Mesiner
Born and raised in New York. Sanford Meisner was the son of two jewish immigrants, born in 1905 and living to be 92 Meisner died in 1997. From studying Stanislavski’s method Meisner developed his own technique known as the ‘Meisner technique’. Despite being one of 28 members at ‘The Group Theatre’ Meisner did not settle into method acting as would be expected as he dismissed the use of affective memory, instead Meisner chased ‘the reality of doing’ . Going on to be the head of the acting program at the Neighborhood Playhouse and founding the Meisner Carville school of acting in Bequia and North Hollywood, alongside his partner James Carville.
Meisner Repetition
There are four levels of repetition. This technique is designed to allow actors to be honest in the scene. the relationships will be developed through actors speaking into one another not throwing lines through one another. This further develops relationships as dynamics can be found through experimenting.

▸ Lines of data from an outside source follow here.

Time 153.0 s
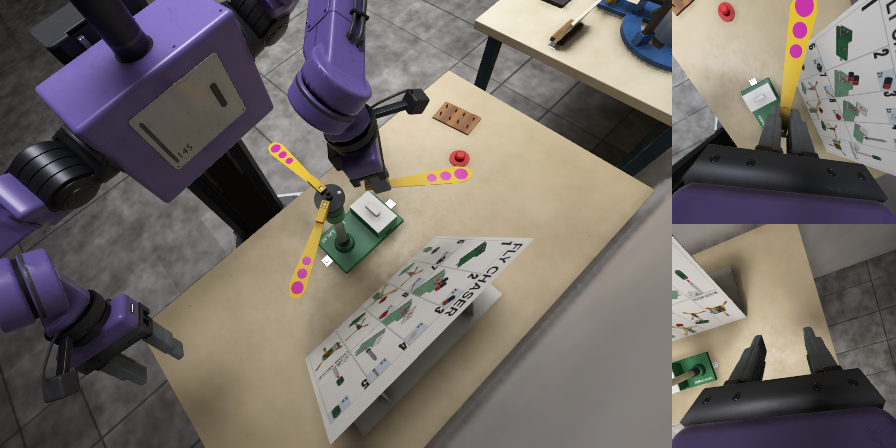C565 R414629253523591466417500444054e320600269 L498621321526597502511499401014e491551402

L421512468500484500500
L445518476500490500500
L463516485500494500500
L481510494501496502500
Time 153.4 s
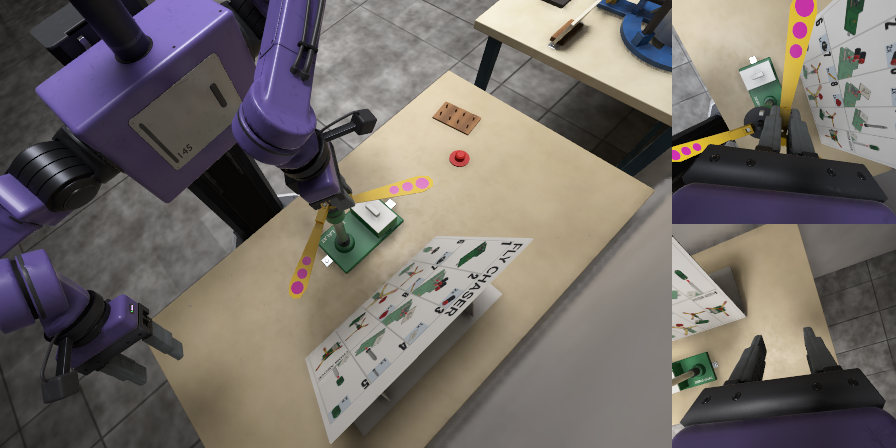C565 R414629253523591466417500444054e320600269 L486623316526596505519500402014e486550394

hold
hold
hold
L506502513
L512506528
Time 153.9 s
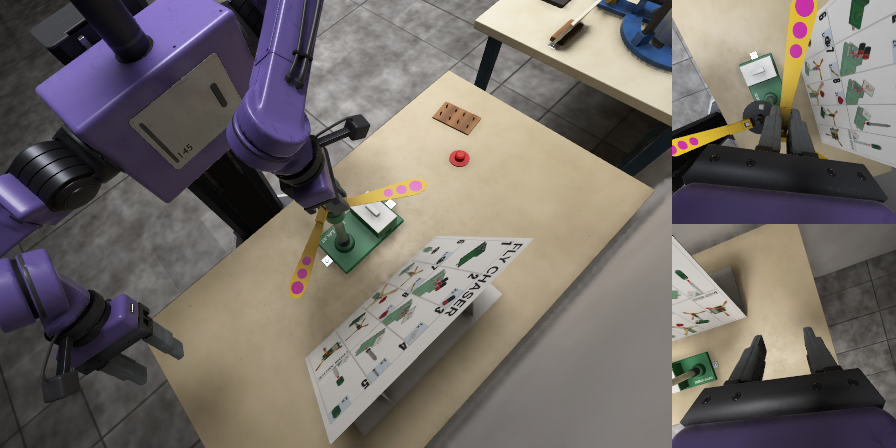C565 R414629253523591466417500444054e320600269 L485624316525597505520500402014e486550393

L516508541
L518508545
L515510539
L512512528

- In partners, facing one another on chairs or standing, state only what is seen. Do not add opinions. The person receiving the observation must accept what has been said and repeat it back e.g ‘You have gold earrings.’ ‘I have gold earrings.’ This works when the words are spoken into one another. A really good tip is to breath in when your partner is making and observation this makes you physically available to respond and emotionally as you have listened deeply to whats been said.
- Introduce opinions. Using observations but adding an opinion to that observation. its important not to give opinions of what you already know about the actor your working with. allow yourself to offended, accept what has been observed.

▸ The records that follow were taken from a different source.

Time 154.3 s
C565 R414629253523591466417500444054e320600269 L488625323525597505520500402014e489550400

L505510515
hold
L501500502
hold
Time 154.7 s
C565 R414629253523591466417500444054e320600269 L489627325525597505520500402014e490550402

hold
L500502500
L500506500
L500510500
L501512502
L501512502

- still listening to one another, talking into the other actor and accepting observations, move around the space. allow yourself to make instinctive choices and play.
- Apply the script. Find the truth behind the lines by repeating them until instinctively it feels as though it should move one. Find a connection to the line.

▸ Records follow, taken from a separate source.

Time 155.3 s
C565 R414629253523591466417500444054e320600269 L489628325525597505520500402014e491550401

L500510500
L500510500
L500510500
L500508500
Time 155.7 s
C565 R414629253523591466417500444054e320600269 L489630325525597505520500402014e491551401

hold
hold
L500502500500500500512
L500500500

How has Meisner technique helped me?
Act 1 Scene 17:
So Phoebe and I worked on our scene together today. Steph and Ruth have known one another since meeting at university. Its really tricky to have a scene where both of our characters are trying to relax as it seems as though the steaks are so high in the previous and following scenes. When rehearsing in the lesson it was hard to find the relationship dynamics.
We Meisnered the scene. I felt like this was a really challenging thing because it tests how well you know your lines and from my observations its very easy to find conflict in the repetition, everyone seems to not like one another and this even occurred between Ruth and Steph who both care about one another a lot. However, once we realised we were creating conflict we were forced to experiment and play with our instincts. This is when we really began to have some sort of connection to the lines. We even found other meaning simply from applying our emphasis differently.
Of course this scene is forever evolving but I feel that we now have this dynamic whereby both of us are allowing each other to be silly and have a drink and a laugh because most women have that and I think its really important that the repetition has helped us find that because we must use that instinctive breath every time we run the scene.
Act 4 Scene 8:
This scene is long and wordy. From speaking to Stuart Warden who watched the nationals version of '13' this section is where the energy dropped massively.